Trifle Cake

Making trifles doesn’t require much skill or patience let alone time to whip up something delicious in no time at all but this is exclusively different.

As I lately have a little time, I had been searching on the web a few days ago. In need of new, exciting thoughts, inspiring meals that I have never tested before, to surprise my family with. Searching for a while but could not discover any interesting things. Right before I wanted to give up on it, I stumbled on this tempting and easy treat by luck on Suncakemom. The dessert seemed so mouth-watering on its pic, that called for instant actions.

It was not difficult to imagine just how it’s made, its taste and how much boyfriend might love it. Actually, it is quite simple to keep happy the guy in terms of cakes. Anyway, I got into the website and simply used the precise instuctions that were combined with great snap shots of the task. It really makes life much simpler. I could suppose it’s a slight hassle to take photographs in the midst of baking in the kitchen because you will often have gross hands and so i pretty appreciate the time and effort she put in to build this blogpost and recipe easily implemented.

Having said that I am encouraged to present my own, personal recipes in a similar way. Many thanks for the thought.

I had been fine tuning the main mixture create it for the taste of my loved ones. I must tell you it absolutely was a terrific success. They loved the taste, the overall look and enjoyed having a delicacy such as this in the midst of a lively week. They ultimately asked for lots more, many more. So the next time I’m not going to commit the same miscalculation. I am likely to multiply the volume to make them pleased.

You can find more Trifle Recipe Chocolate at SunCakeMom

Sponge cake:

For detailed instructions check: Sugar free sponge cake

Preheat oven to 350°/180¬°C.

Measure ingredients, mix flour with the baking powder.

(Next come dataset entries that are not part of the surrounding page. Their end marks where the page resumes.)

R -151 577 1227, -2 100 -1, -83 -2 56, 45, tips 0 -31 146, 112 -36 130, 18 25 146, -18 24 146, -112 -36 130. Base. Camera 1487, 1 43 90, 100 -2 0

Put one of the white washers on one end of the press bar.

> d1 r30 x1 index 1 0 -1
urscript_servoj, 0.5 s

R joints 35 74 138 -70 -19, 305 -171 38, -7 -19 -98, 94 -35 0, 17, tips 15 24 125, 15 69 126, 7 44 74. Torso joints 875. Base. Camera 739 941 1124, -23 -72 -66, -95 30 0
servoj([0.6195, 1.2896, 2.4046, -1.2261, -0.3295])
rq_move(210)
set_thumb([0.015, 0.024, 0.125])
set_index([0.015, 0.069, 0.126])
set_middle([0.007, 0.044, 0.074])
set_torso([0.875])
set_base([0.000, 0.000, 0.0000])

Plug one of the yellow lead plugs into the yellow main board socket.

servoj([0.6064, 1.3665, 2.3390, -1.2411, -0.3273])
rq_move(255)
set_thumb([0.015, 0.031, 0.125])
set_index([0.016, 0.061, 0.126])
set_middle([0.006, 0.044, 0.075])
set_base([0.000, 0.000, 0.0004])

Separate eggs and put egg whites into a medium size mixing bowl and the yolks into another mixing bowl.

Beat egg whites until hard peaks form.

Pour agave syrup with the yolks and beat them until light yellow.

Pour in the flour slowly and incorporate well with the yolks.

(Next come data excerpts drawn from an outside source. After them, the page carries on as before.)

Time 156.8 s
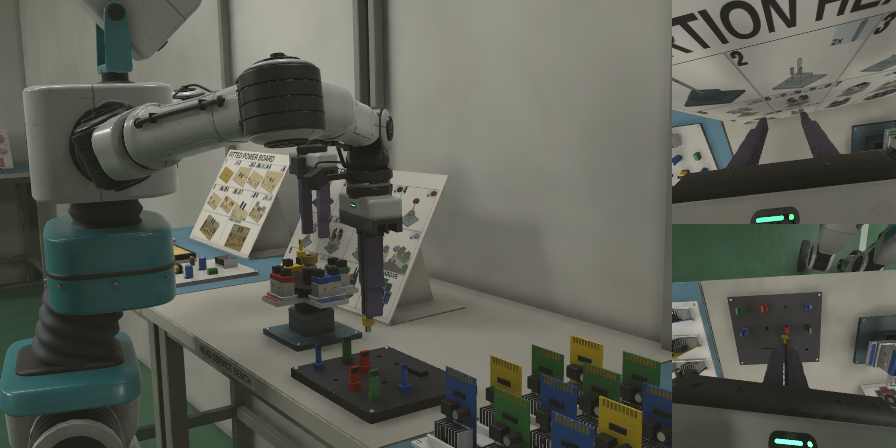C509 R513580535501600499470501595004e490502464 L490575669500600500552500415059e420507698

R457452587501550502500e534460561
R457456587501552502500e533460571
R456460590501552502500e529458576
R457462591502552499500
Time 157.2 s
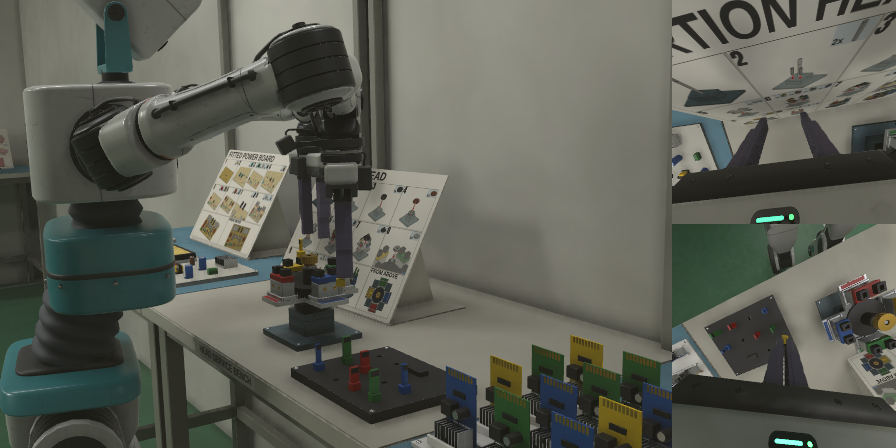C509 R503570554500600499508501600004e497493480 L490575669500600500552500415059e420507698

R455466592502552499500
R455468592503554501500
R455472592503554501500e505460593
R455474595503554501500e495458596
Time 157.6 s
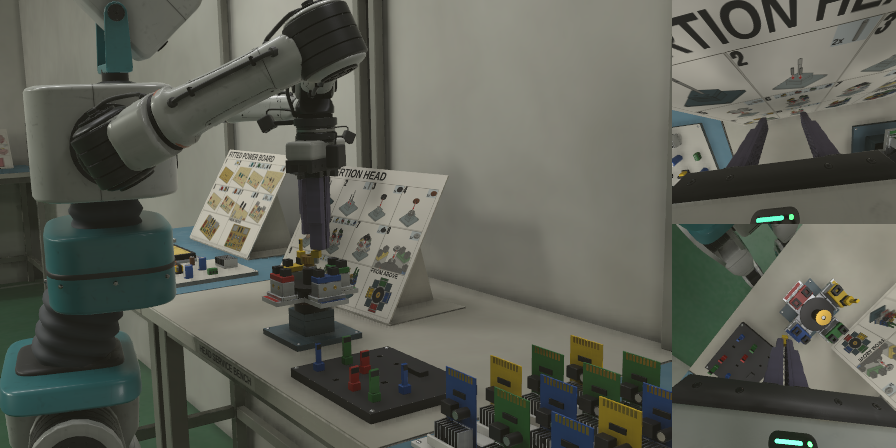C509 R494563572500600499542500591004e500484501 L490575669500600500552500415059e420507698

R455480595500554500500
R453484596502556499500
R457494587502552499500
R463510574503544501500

Fold in egg whites carefully.

Pour batter into the tray and put it in the preheated oven for about 30 minutes or until toothpick comes out clean.

Whilst the first sponge cake is baking prepare the chocolate one with a similar method.

Chocolate sponge cake:

Measure ingredients, mix flour with the unsweetened cocoa powder and the baking powder.

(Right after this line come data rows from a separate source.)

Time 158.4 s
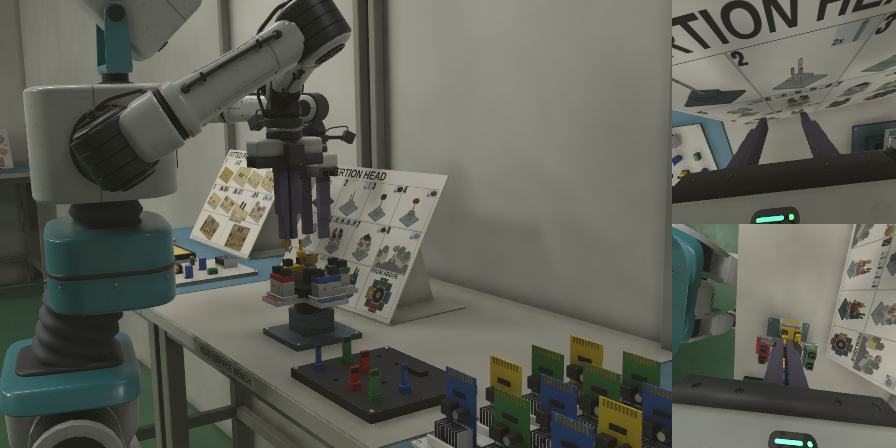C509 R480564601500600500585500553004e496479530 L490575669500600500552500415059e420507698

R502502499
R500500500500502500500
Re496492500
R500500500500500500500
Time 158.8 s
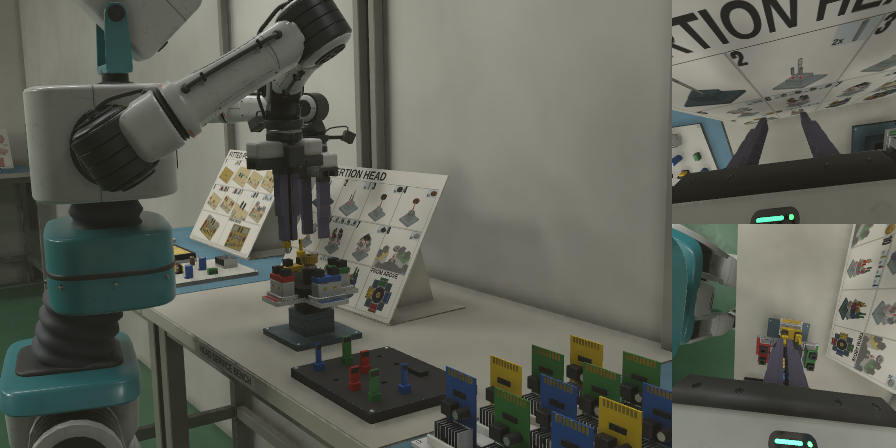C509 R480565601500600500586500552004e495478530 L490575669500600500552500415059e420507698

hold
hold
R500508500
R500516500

Separate eggs and put egg whites into a medium size mixing bowl and the yolks into another mixing bowl.

Beat egg whites until hard peaks form.

Pour agave syrup with the yolks and beat them until light yellow.

Pour in dry ingredients slowly and incorporate well with the yolks.

Fold in egg whites carefully.

Pour batter into the tray and put it in the preheated oven for about 30 minutes or until toothpick comes out clean.

Nut sponge cake:

Grind nuts of choice.

Measure ingredients, mix flour with ground nuts and baking powder.

Separate eggs and put egg whites into a medium size mixing bowl and the yolks into another mixing bowl.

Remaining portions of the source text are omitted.